En un golpe al tráfico ilegal de armamento, el embajador de los Estados Unidos en México, Ronald Johnson, anunció el aseguramiento de más de cien armas de fuego de diversos calibres que tenían como destino el territorio mexicano. La incautación fue el resultado de una operación encubierta que desarticuló un intento de trasiego desde el estado de Carolina del Norte.
El arsenal decomisado
A través de sus redes sociales, el diplomático estadounidense detalló la magnitud de lo asegurado, compartiendo imágenes del material incautado:
138 armas de fuego en total.
Dos rifles de precisión Barrett calibre .50 (armamento de alto poder capaz de perforar blindajes).
Fusiles de asalto tipo AR-15 y escopetas.
Subfusiles, pistolas tipo Glock y revólveres.
Importantes cantidades de municiones y dinero en efectivo.
“Cada arma asegurada es un arma menos en manos de los delincuentes, haciendo más seguras a nuestras dos naciones”, afirmó el embajador Johnson, destacando la coordinación basada en labores de inteligencia.

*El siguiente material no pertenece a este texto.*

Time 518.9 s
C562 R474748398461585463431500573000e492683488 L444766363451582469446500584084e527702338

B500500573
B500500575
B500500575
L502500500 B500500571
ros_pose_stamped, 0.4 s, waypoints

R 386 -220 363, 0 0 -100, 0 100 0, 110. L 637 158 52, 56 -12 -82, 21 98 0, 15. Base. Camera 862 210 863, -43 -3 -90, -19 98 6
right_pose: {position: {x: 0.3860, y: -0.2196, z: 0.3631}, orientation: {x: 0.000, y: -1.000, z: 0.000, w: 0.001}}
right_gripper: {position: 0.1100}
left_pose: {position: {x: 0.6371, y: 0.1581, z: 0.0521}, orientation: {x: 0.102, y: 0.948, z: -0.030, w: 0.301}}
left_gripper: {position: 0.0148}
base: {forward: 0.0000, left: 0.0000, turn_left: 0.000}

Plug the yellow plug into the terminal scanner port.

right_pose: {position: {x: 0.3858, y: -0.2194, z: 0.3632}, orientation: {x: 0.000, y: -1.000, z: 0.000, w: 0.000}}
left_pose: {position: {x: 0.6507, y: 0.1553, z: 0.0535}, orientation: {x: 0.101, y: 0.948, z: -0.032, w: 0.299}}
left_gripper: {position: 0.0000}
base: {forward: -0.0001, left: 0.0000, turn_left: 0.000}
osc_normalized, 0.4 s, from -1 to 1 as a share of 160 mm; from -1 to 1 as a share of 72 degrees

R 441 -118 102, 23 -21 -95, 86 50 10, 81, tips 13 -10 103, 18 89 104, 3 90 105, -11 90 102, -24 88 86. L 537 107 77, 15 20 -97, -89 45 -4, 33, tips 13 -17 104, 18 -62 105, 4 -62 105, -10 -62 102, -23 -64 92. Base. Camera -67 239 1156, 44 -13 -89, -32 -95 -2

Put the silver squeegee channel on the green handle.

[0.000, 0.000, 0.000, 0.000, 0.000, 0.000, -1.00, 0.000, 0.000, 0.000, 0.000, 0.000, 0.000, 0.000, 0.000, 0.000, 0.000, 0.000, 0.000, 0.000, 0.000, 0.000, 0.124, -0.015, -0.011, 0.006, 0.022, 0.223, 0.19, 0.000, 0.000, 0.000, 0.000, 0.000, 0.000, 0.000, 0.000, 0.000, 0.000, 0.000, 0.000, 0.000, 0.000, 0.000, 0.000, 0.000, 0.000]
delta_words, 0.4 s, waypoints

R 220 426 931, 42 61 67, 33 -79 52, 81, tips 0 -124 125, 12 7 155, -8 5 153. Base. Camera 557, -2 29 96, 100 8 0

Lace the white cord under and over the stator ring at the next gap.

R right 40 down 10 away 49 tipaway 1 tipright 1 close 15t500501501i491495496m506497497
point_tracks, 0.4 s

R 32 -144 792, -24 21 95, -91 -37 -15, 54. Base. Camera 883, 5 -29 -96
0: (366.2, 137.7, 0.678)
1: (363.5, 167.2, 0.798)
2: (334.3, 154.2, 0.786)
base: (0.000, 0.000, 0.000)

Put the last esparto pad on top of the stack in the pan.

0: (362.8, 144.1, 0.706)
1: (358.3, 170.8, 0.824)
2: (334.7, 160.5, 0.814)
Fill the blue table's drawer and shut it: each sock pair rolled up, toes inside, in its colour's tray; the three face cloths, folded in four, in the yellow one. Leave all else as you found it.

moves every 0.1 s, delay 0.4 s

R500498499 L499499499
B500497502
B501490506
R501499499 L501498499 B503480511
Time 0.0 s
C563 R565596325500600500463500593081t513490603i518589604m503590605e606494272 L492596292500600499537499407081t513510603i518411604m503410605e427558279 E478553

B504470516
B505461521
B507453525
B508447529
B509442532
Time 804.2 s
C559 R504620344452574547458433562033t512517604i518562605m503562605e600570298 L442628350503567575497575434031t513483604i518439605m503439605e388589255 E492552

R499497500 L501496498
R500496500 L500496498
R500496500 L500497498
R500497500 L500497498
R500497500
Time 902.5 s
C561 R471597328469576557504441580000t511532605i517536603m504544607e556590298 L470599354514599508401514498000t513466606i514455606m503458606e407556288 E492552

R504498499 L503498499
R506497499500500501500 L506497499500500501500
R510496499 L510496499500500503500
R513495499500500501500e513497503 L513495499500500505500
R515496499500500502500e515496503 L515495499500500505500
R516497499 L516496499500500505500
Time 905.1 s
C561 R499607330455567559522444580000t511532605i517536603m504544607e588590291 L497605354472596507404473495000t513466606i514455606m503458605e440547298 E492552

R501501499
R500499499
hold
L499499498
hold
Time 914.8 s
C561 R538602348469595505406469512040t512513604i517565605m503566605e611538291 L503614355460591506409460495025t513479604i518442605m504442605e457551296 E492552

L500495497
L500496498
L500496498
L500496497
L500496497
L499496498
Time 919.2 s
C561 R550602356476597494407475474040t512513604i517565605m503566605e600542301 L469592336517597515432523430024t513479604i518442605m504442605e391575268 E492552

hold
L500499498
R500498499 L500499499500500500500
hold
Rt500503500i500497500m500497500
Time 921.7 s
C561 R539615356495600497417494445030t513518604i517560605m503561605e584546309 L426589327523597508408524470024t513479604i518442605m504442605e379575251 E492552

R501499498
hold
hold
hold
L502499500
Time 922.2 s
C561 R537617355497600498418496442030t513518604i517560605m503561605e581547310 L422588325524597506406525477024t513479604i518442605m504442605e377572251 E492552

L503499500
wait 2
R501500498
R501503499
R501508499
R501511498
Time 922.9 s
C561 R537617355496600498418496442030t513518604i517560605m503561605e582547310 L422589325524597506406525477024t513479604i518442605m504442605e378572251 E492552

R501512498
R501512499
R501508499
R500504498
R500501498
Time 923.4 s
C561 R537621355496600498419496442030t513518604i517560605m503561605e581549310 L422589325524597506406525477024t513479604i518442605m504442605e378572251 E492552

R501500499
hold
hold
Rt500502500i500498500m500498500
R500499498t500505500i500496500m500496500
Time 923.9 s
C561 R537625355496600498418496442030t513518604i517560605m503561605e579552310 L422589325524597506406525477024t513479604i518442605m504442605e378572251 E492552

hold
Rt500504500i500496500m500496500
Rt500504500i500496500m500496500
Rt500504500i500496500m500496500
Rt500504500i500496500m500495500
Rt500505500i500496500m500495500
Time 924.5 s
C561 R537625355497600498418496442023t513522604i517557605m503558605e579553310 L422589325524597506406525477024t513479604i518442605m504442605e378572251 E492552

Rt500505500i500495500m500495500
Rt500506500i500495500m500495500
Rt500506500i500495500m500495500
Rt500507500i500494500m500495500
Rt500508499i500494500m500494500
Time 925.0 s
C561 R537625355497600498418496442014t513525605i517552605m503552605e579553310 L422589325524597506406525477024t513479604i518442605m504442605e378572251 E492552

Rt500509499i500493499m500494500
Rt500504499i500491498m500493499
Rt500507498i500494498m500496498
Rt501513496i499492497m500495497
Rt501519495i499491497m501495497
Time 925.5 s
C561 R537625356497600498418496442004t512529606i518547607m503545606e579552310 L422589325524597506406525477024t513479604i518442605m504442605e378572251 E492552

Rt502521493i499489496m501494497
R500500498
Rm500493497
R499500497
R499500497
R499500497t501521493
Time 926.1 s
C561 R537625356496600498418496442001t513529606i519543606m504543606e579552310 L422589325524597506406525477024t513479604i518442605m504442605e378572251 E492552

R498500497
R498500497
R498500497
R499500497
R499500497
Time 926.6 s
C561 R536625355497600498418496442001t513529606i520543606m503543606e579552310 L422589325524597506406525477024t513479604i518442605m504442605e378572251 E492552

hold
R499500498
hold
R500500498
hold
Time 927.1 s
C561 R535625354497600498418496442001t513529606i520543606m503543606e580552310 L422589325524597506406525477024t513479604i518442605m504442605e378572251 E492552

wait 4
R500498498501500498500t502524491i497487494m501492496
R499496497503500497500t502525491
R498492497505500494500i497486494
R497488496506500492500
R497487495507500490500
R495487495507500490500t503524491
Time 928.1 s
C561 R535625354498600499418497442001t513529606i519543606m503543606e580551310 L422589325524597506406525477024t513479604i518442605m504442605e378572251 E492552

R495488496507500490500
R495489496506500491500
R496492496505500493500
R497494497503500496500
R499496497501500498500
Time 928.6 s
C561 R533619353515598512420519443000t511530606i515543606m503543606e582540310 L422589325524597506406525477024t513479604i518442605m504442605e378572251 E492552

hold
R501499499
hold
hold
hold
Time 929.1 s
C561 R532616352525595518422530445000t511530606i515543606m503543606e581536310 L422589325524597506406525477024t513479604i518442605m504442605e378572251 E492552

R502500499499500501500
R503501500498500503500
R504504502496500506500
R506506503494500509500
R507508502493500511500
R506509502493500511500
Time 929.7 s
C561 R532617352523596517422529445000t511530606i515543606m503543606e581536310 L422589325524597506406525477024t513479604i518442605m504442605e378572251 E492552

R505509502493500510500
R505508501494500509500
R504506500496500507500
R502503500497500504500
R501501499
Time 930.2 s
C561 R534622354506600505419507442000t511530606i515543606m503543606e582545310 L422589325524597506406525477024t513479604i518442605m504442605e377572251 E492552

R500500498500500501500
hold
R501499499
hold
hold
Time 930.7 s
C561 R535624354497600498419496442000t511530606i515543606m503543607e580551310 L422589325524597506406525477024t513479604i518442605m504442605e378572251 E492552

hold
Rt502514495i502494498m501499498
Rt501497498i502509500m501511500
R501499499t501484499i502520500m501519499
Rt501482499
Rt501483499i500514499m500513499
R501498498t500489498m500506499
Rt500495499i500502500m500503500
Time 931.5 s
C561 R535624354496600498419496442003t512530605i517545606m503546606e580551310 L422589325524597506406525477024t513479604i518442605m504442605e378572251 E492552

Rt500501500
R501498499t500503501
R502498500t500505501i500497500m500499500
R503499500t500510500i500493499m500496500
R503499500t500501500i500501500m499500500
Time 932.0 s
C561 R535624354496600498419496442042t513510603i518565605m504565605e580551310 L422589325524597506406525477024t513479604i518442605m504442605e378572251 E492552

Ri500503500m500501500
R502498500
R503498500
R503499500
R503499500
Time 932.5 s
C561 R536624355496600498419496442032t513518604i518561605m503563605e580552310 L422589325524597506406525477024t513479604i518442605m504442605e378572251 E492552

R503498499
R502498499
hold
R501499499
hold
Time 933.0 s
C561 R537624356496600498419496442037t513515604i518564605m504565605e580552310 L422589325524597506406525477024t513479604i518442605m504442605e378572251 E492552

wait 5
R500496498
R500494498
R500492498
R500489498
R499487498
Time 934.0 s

El contexto del tráfico hormiga
El embajador estadounidense subrayó que este tipo de interdicciones reflejan el compromiso del gobierno de Donald Trump para frenar el flujo ilegal de armas hacia el sur y contribuir a la pacificación de la región.
Este decomiso resalta la gravedad del tráfico de armas a gran escala y bajo la modalidad de “hormiga”. Recientemente se documentó que un rifle Barrett calibre .50, utilizado por el Cártel Jalisco Nueva Generación (CJNG) en el atentado de 2020 contra el entonces secretario de Seguridad de la CDMX, Omar García Harfuch, fue adquirido legalmente en una armería de Houston, Texas, y traficado a México por una pequeña célula criminal estadounidense.